Not like models. No one would mistake them for that. Armand Gamache wasn’t heavy, but solidly built. If a stranger visited this home he might think Monsieur Gamache a quiet academic, a professor of history or literature perhaps at the Université de Montréal.
But that too would be a mistake.
Books were everywhere in their large apartment. Histories, biographies, novels, studies on Québec antiques, poetry. Placed in orderly bookcases. Just about every table had at least one book on it, and often several magazines. And the weekend newspapers were scattered on the coffee table in the living room, in front of the fireplace. If a visitor was the observant type, and made it further into the apartment to Gamache’s study, he might see the story the books in there told.

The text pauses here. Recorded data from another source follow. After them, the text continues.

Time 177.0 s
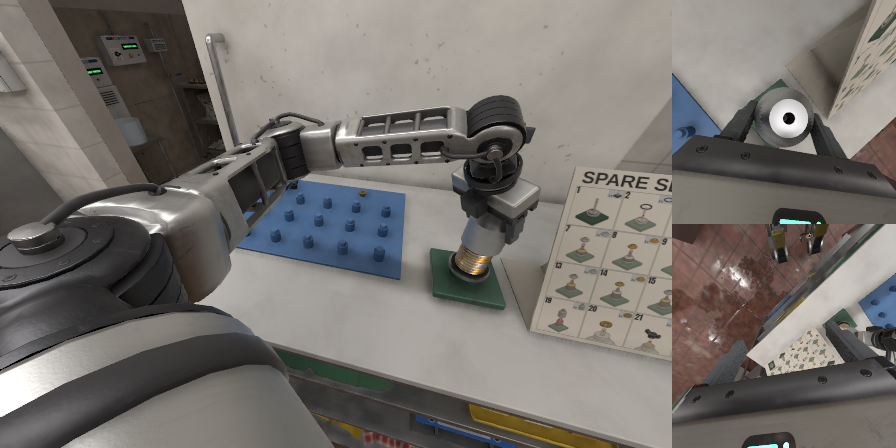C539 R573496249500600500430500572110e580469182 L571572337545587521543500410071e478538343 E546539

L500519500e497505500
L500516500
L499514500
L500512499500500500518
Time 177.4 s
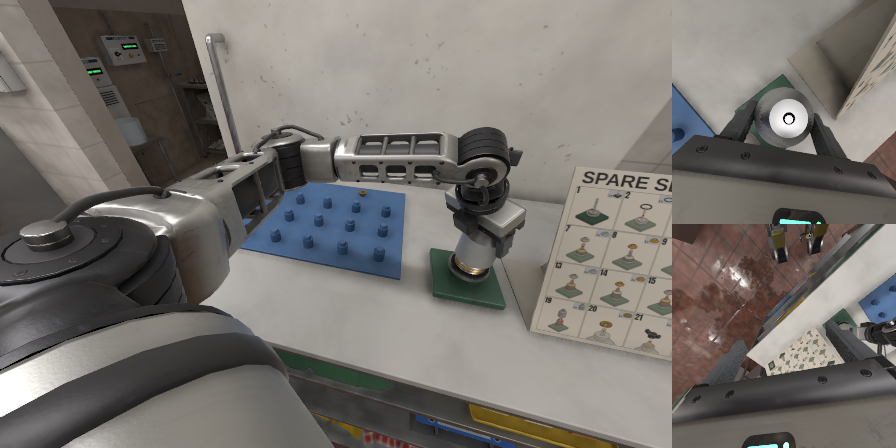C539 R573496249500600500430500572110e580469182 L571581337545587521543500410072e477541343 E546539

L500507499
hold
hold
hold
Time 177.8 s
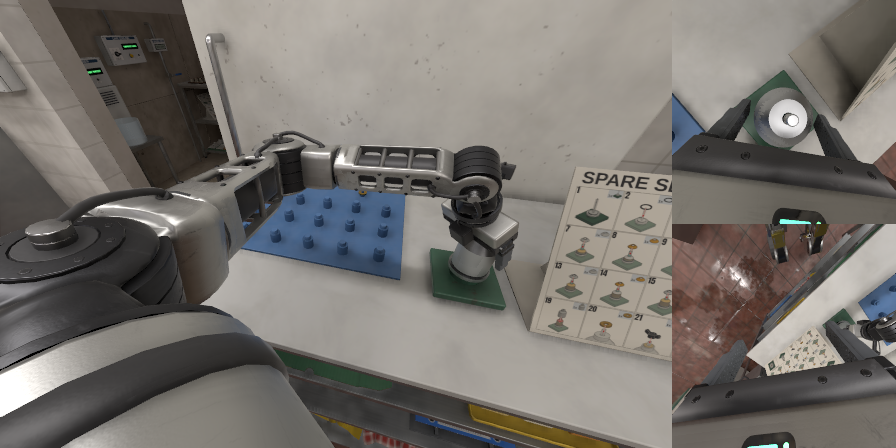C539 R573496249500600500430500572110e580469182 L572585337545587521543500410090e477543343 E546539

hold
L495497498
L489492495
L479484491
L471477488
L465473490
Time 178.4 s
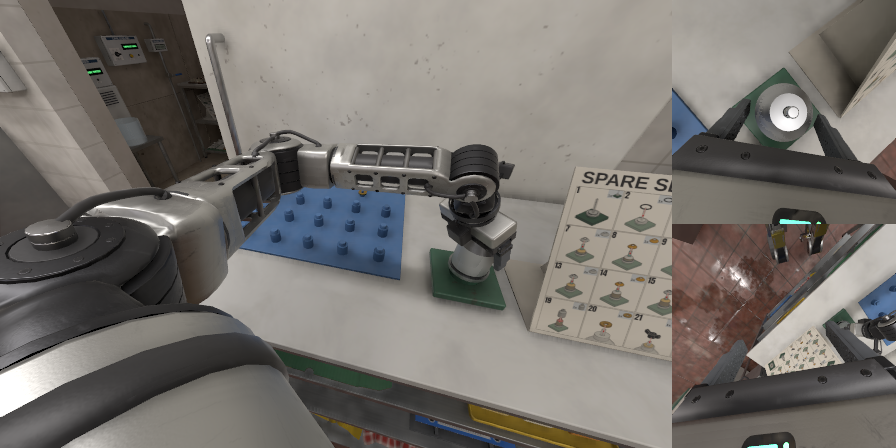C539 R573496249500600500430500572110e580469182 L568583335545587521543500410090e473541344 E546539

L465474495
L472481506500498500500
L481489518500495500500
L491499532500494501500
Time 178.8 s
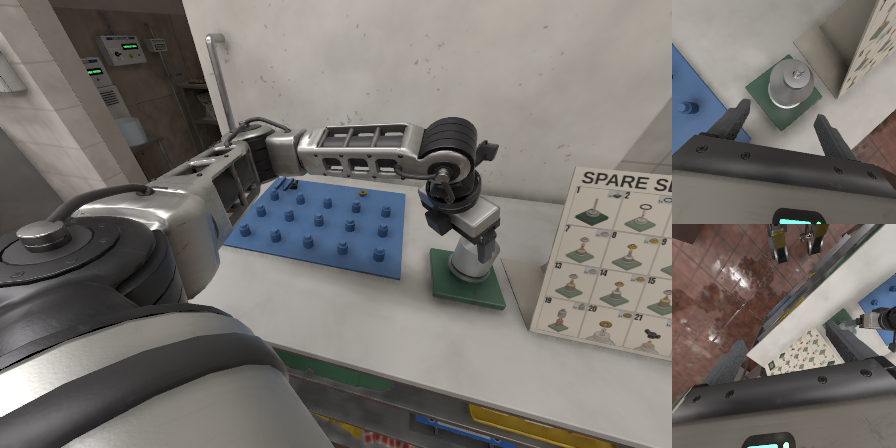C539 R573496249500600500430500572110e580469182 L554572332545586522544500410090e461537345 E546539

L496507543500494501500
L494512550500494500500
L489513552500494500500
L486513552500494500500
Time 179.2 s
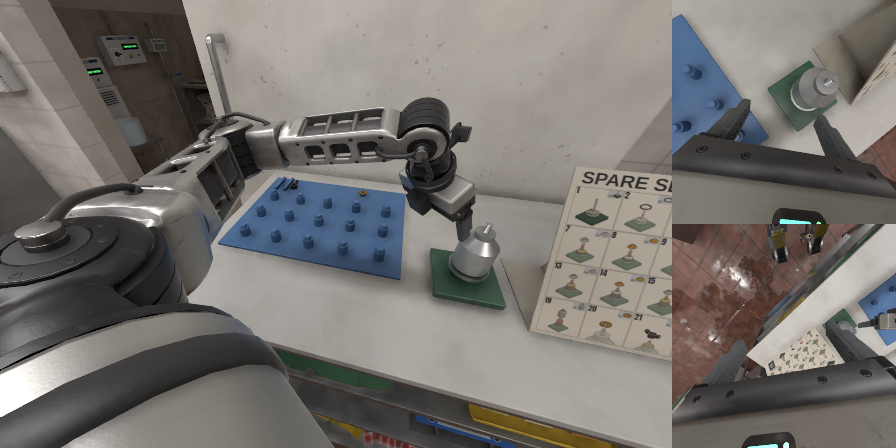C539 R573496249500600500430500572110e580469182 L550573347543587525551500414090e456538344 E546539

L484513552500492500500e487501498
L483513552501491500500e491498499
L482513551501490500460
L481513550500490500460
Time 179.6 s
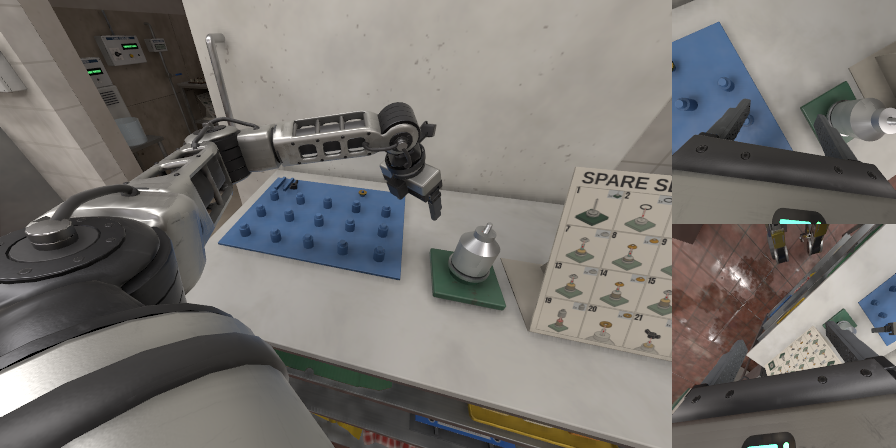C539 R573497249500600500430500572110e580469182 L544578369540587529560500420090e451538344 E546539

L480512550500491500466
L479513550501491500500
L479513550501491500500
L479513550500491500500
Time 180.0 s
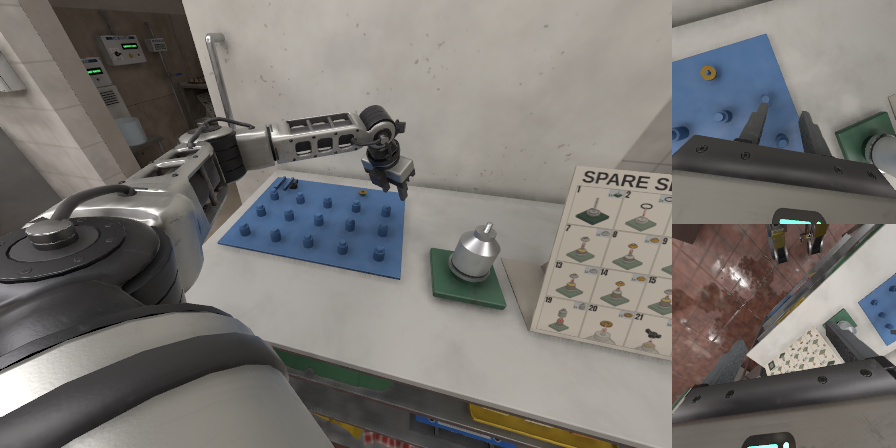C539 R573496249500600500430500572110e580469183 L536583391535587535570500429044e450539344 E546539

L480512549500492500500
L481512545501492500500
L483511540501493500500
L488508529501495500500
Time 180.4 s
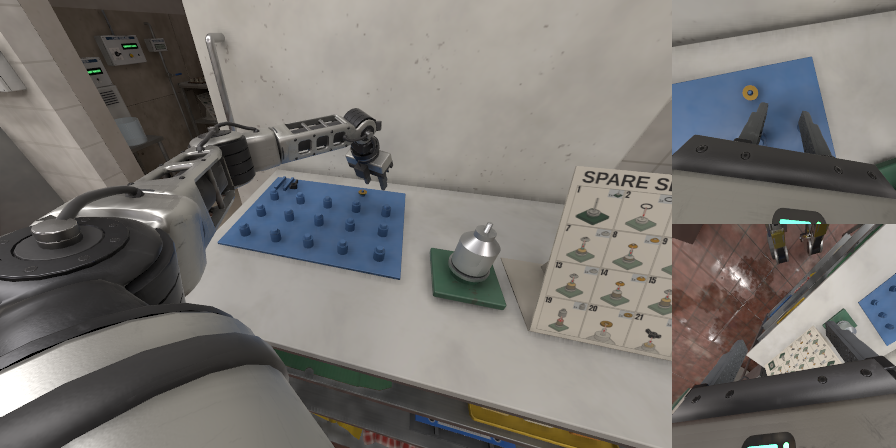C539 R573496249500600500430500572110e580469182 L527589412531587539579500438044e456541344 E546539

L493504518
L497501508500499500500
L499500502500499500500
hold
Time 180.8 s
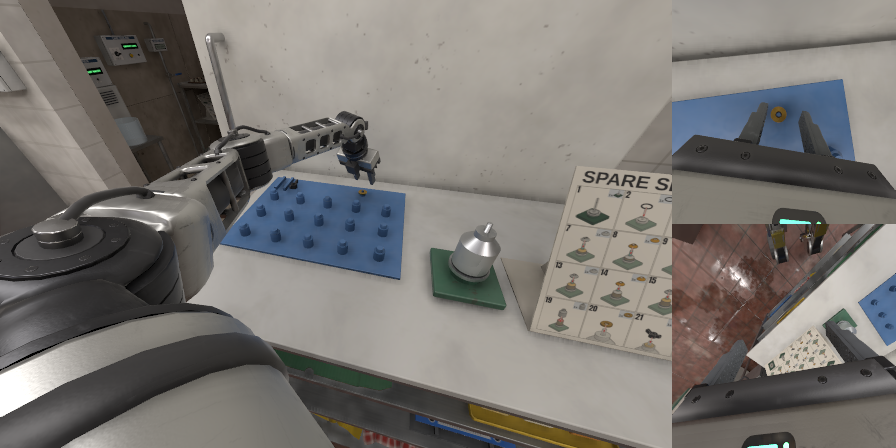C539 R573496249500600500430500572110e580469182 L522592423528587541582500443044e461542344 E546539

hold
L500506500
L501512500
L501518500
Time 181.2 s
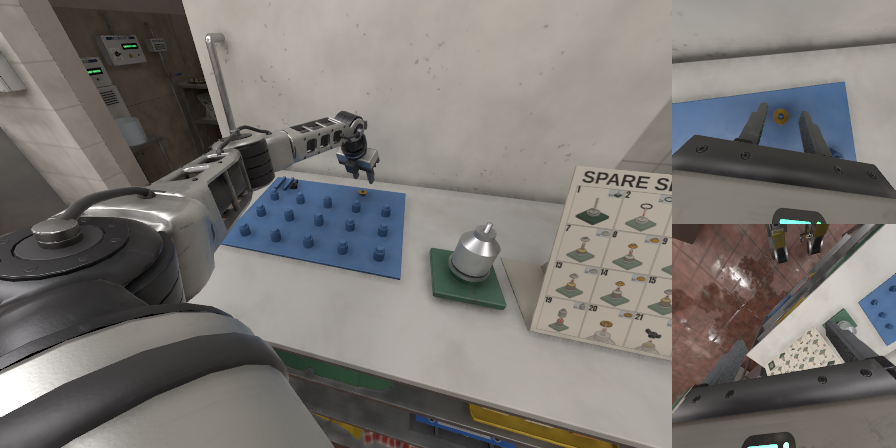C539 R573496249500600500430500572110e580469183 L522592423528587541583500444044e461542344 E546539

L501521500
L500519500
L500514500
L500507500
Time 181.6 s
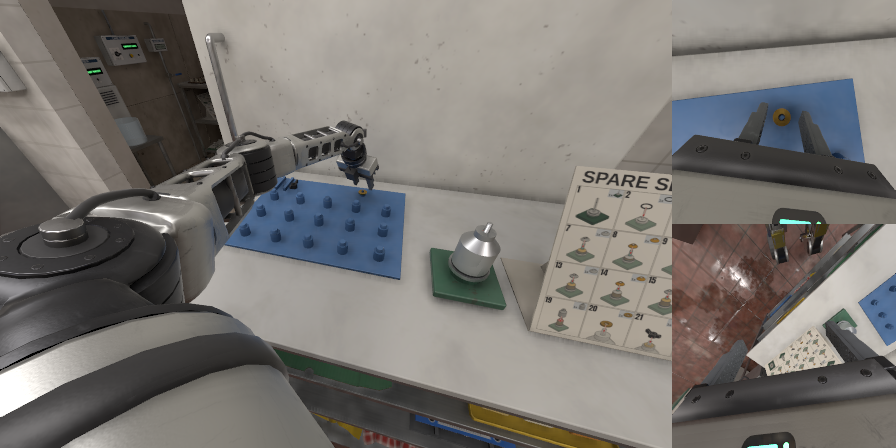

And he’d soon realize this was not the home of some retiring professor of French literature. The shelves were packed with case histories, with books on medicine and forensics, with tomes on Napoleonic and common law, fingerprinting, genetic coding, wounds and weapons.
Murder. Armand Gamache’s study was filled with it.
But still, even among the death, space was made for books on philosophy and poetry.
Watching Reine-Marie as they sat on the balcony, Gamache was once again struck by the certainty he’d married above himself. Not socially. Not academically. But he could never shake the suspicion he had gotten very, very lucky.
Armand Gamache knew he’d had a great deal of luck in his life, but none more than having loved the same woman for thirty-five years. Unless it was the extraordinary stroke of luck that she should also love him.
Now she turned her blue eyes on him. “Actually, I was thinking about Clara’s vernissage.”
“Oh?”
“We should be going soon.”
“True.” He looked at his watch. It was five past five. The party to launch Clara Morrow’s solo show started at the Musée at five and would end at seven. “As soon as David arrives.”
Their son-in-law was half an hour late and Gamache glanced inside their apartment. He could just barely make out his daughter Annie sitting in the living room reading, and across from her was his second in command, Jean Guy Beauvoir. Kneading Henri’s remarkable ears. The Gamaches’ German shepherd could stay like that all day, a goofy grin on his young face.
Jean Guy and Annie were ignoring each other. Gamache smiled slightly. At least they weren’t hurling insults, or worse, across the room.
“Would you like to leave?” Armand offered. “We could call David on his cell and ask him to just meet us there.”